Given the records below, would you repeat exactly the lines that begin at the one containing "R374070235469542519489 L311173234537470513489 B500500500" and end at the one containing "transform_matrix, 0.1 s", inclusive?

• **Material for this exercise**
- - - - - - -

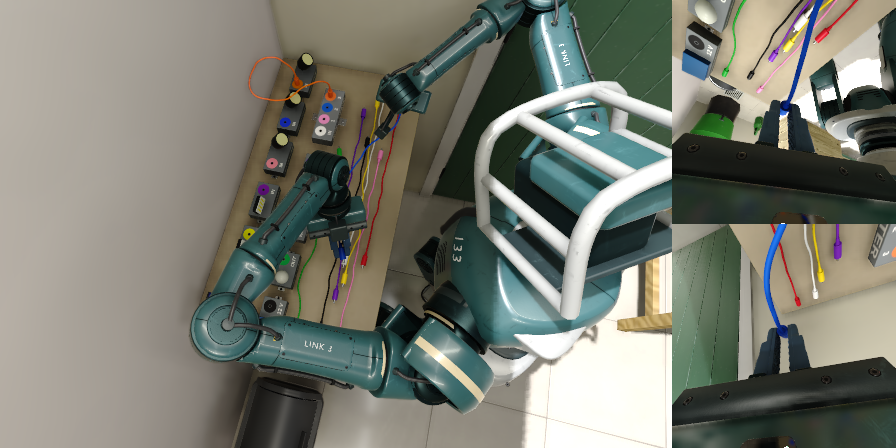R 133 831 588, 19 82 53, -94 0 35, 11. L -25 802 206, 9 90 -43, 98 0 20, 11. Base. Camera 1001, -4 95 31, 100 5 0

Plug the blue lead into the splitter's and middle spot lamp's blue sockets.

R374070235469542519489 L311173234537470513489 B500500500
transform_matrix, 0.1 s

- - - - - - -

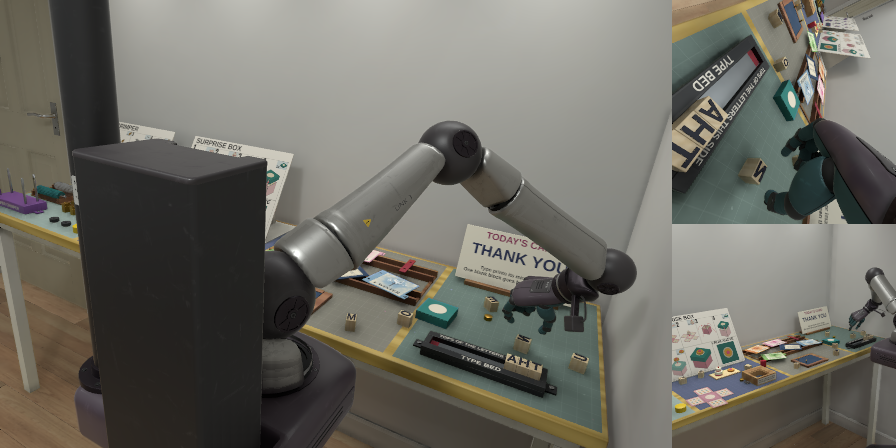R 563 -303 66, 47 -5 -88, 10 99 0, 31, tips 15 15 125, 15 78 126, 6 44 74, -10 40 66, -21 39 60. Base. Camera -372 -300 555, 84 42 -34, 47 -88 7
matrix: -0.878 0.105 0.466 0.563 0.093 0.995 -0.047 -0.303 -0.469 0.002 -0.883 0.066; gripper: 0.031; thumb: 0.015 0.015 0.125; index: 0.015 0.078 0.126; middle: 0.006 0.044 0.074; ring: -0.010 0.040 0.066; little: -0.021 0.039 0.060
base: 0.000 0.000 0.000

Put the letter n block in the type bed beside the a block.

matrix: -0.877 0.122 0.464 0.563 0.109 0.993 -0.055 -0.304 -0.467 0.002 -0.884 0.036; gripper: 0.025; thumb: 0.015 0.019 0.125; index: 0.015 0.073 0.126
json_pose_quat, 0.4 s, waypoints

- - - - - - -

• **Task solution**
R374070235469542519489 L311173234537470513489 B500500500
transform_matrix, 0.1 s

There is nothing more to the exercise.